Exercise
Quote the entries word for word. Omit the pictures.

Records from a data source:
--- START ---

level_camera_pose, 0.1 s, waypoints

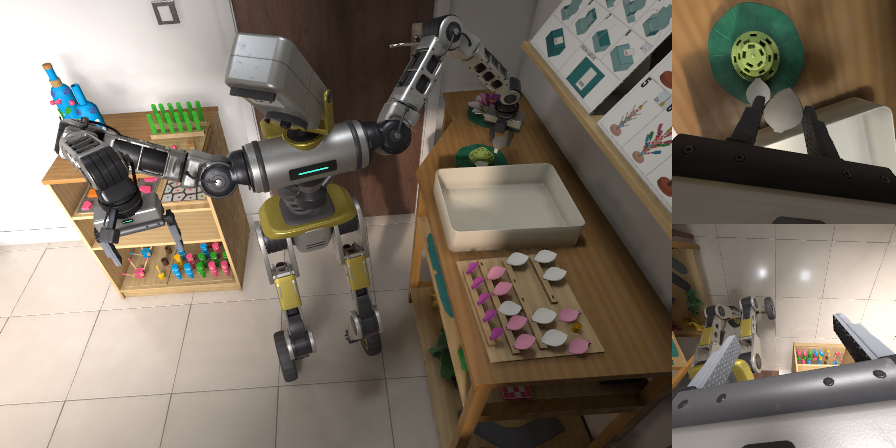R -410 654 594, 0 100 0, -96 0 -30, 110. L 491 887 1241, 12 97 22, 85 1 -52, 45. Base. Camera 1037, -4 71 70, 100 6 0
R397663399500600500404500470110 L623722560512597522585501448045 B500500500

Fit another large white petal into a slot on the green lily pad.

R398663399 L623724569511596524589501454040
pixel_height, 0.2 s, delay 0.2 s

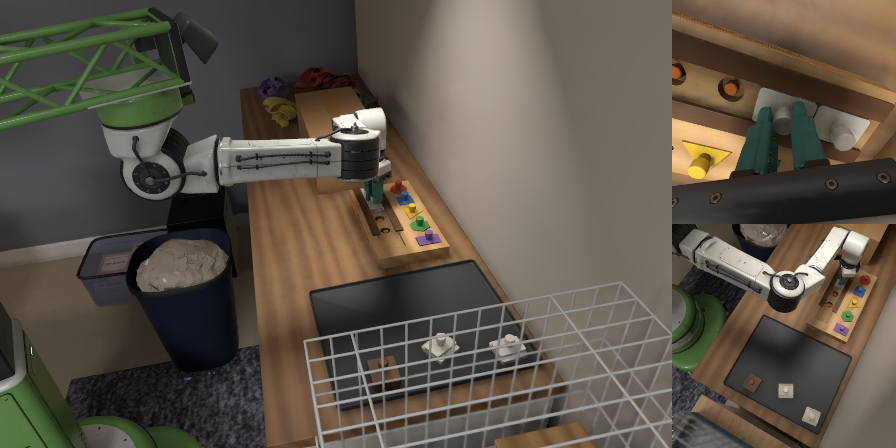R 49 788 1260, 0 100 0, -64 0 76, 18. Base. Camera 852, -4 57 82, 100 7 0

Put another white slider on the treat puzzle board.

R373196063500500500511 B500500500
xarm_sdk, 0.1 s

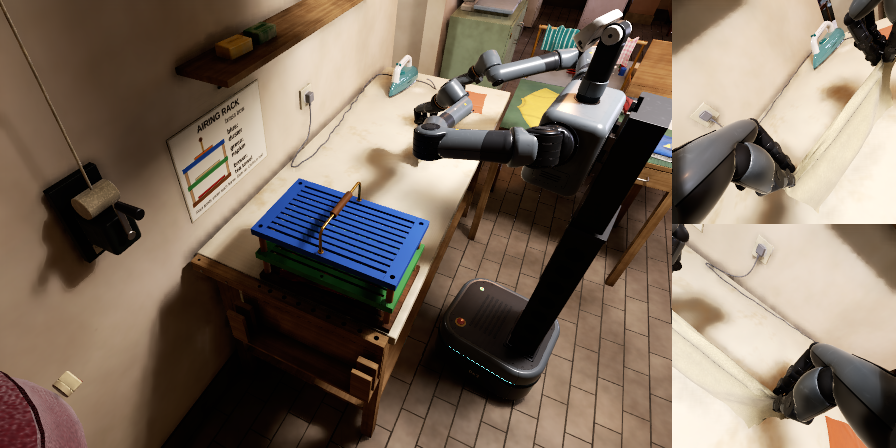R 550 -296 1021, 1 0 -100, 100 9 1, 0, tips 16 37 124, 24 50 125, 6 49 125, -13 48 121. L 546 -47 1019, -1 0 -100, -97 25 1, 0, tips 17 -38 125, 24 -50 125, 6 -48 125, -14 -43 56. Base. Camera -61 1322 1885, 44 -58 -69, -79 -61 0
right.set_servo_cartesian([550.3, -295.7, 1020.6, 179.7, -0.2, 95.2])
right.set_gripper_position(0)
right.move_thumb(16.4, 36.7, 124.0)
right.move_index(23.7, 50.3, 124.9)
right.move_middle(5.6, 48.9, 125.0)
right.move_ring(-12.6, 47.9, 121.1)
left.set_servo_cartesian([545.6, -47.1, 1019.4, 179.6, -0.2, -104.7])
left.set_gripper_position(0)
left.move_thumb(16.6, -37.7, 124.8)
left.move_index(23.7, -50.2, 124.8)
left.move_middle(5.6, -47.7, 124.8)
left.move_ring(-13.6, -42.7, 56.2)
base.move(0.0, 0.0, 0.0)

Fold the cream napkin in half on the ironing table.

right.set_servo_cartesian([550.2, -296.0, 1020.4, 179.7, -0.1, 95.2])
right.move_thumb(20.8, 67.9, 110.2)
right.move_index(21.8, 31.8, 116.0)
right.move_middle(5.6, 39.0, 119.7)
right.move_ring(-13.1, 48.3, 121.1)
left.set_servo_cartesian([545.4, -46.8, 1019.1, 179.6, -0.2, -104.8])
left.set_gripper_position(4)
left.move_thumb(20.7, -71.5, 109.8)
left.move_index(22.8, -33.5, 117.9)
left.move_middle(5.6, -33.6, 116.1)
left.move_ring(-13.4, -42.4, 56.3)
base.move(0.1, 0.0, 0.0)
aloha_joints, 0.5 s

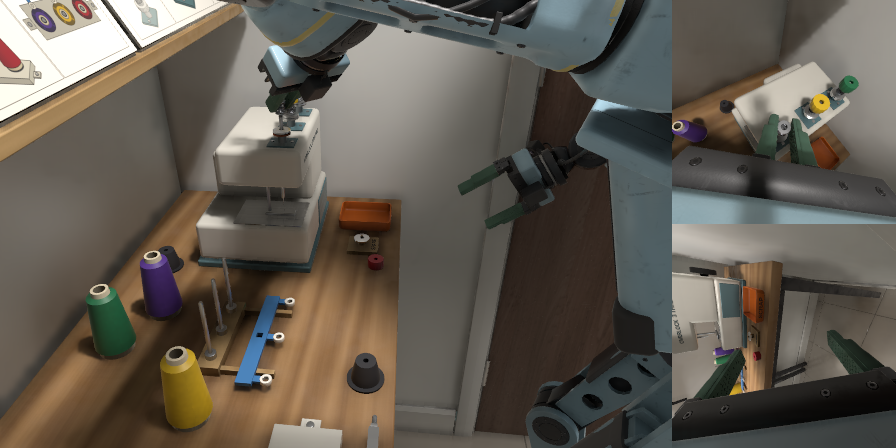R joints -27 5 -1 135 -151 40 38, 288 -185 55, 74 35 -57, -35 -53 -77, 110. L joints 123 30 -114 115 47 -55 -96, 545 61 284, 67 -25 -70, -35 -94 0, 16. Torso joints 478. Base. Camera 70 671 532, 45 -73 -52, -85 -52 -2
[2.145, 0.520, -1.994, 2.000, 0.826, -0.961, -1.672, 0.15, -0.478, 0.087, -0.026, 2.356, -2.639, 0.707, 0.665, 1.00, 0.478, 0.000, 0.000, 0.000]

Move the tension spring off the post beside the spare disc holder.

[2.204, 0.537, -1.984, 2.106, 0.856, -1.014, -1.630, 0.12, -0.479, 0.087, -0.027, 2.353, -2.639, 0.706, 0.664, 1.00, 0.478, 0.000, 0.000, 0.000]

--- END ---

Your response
level_camera_pose, 0.1 s, waypoints

R -410 654 594, 0 100 0, -96 0 -30, 110. L 491 887 1241, 12 97 22, 85 1 -52, 45. Base. Camera 1037, -4 71 70, 100 6 0
R397663399500600500404500470110 L623722560512597522585501448045 B500500500

Fit another large white petal into a slot on the green lily pad.

R398663399 L623724569511596524589501454040
pixel_height, 0.2 s, delay 0.2 s

R 49 788 1260, 0 100 0, -64 0 76, 18. Base. Camera 852, -4 57 82, 100 7 0

Put another white slider on the treat puzzle board.

R373196063500500500511 B500500500
xarm_sdk, 0.1 s

R 550 -296 1021, 1 0 -100, 100 9 1, 0, tips 16 37 124, 24 50 125, 6 49 125, -13 48 121. L 546 -47 1019, -1 0 -100, -97 25 1, 0, tips 17 -38 125, 24 -50 125, 6 -48 125, -14 -43 56. Base. Camera -61 1322 1885, 44 -58 -69, -79 -61 0
right.set_servo_cartesian([550.3, -295.7, 1020.6, 179.7, -0.2, 95.2])
right.set_gripper_position(0)
right.move_thumb(16.4, 36.7, 124.0)
right.move_index(23.7, 50.3, 124.9)
right.move_middle(5.6, 48.9, 125.0)
right.move_ring(-12.6, 47.9, 121.1)
left.set_servo_cartesian([545.6, -47.1, 1019.4, 179.6, -0.2, -104.7])
left.set_gripper_position(0)
left.move_thumb(16.6, -37.7, 124.8)
left.move_index(23.7, -50.2, 124.8)
left.move_middle(5.6, -47.7, 124.8)
left.move_ring(-13.6, -42.7, 56.2)
base.move(0.0, 0.0, 0.0)

Fold the cream napkin in half on the ironing table.

right.set_servo_cartesian([550.2, -296.0, 1020.4, 179.7, -0.1, 95.2])
right.move_thumb(20.8, 67.9, 110.2)
right.move_index(21.8, 31.8, 116.0)
right.move_middle(5.6, 39.0, 119.7)
right.move_ring(-13.1, 48.3, 121.1)
left.set_servo_cartesian([545.4, -46.8, 1019.1, 179.6, -0.2, -104.8])
left.set_gripper_position(4)
left.move_thumb(20.7, -71.5, 109.8)
left.move_index(22.8, -33.5, 117.9)
left.move_middle(5.6, -33.6, 116.1)
left.move_ring(-13.4, -42.4, 56.3)
base.move(0.1, 0.0, 0.0)
aloha_joints, 0.5 s

R joints -27 5 -1 135 -151 40 38, 288 -185 55, 74 35 -57, -35 -53 -77, 110. L joints 123 30 -114 115 47 -55 -96, 545 61 284, 67 -25 -70, -35 -94 0, 16. Torso joints 478. Base. Camera 70 671 532, 45 -73 -52, -85 -52 -2
[2.145, 0.520, -1.994, 2.000, 0.826, -0.961, -1.672, 0.15, -0.478, 0.087, -0.026, 2.356, -2.639, 0.707, 0.665, 1.00, 0.478, 0.000, 0.000, 0.000]

Move the tension spring off the post beside the spare disc holder.

[2.204, 0.537, -1.984, 2.106, 0.856, -1.014, -1.630, 0.12, -0.479, 0.087, -0.027, 2.353, -2.639, 0.706, 0.664, 1.00, 0.478, 0.000, 0.000, 0.000]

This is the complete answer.